DNase treatment for RNA purification - (Apr/23/2004 )
I isolated total bacterial RNA and treated with DNase once time, and then suspended it into TE buffer, but the gel-running showed that there are still some contaminating DNA in it, so it is necessary to treat it with DNase. It seems that DNase reaction solution dont contain TE buffer, just RNase-free water, who would like tell me how to do it ?
I don't understand why you didn't get rid of DNA after DNase I treatment, have you followed the right procedures?
Not sure what you are saying
Check here at Ambion http://www.ambion.com/techlib/tb/tb_181.html.
Three methods of removing DNA contamination are described as follows.
DNase is an endonuclease that cleaves DNA by breaking phosphodiester bonds. It must be inactivated or removed from the reaction prior to PCR, otherwise, it may digest newly amplified DNA. For this study, we tested 2 concentrations of DNase I (10 and 50 µl DNase I/ml sample) and four DNase I inactivation/removal methods:
Chelation with 20 mM EDTA
Heating at 70C for 5 minutes
Proteinase K digestion followed by phenol/chloroform extraction and NH4OAc/EtOH precipitation
Protein removal using Ambion's RNAqueous Kit
Acid phenol:chloroform extraction
Acid phenol:chloroform (5:1 phenol:CHCl3; pH 4.7) extraction partitions DNA into the organic phase. The RNA remains in the aqueous phase and can be subsequently recovered by precipitation.
Lithium chloride (LiCl) precipitation
LiCl precipitation is a selective precipitant of RNA. It inefficiently precipitates DNA which is discarded in the supernatant.
Thanks for your reply.
Certainly, i did get rid of DNA after DNase I treatment, but i was not sure whether the DNA contaminations still extist. The results of gel-running proved
there were still some DNA in my isolated RNA, so i want to treat it with DNase I once more, what i mean is that whether i can use TE buffer(pH 8.0) in the
DNase I reaction instead of RNase-free water because i suspended the fist-DNase I- treated RNA in the TE buffer.

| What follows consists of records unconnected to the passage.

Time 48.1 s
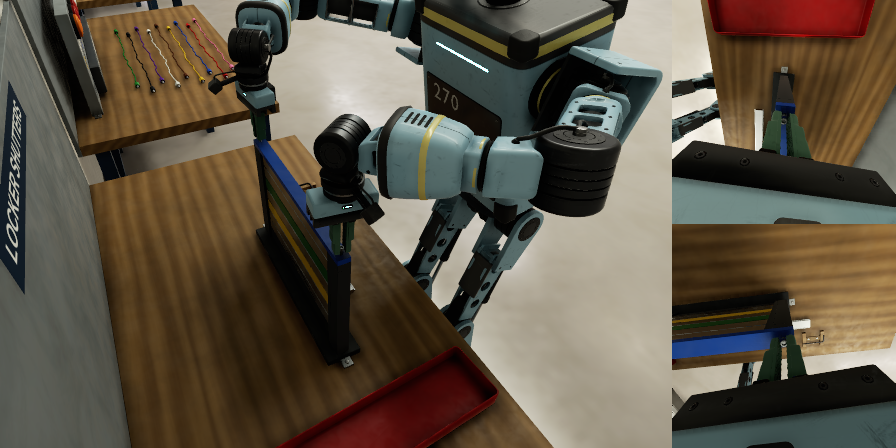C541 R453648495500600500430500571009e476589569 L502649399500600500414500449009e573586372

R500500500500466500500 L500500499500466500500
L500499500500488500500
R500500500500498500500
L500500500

Thank you for your reading.
I would suggest that the on column DNAseI digest kits are actually not as efficient as manufacturers say, and that can mean that you have to treat your RNA 2/3 times.
If you are doing RT-PCR you can carry out the DNAseI digest in a 20ul reaction using your PCR / RT-PCR buffer. Do this in PCR tubes in a thermal cycler. It is sensible (but not essential) to add EDTA to ~1.5 mM (final) because you will need to heat inactivate your DNaseI at 75 C for 10 min. The EDTA helps to protect your RNA at high temperatures. EDTA will take some of the Mg out of the action, but when you add the rest of your reaction mix (below) it will get diluted down and you will add extra Mg in your PCR buffer anyway.
Then simply make a mastermix of the rest of your RT-PCR components such that you can add 30 ul to your DNAseI treated samples to get a 50ul RT-PCR mix.
Then run your RT-PCR.
It is important to always carry out 'no RT' controls with cheapish Taq to check the DNA content of your RNA.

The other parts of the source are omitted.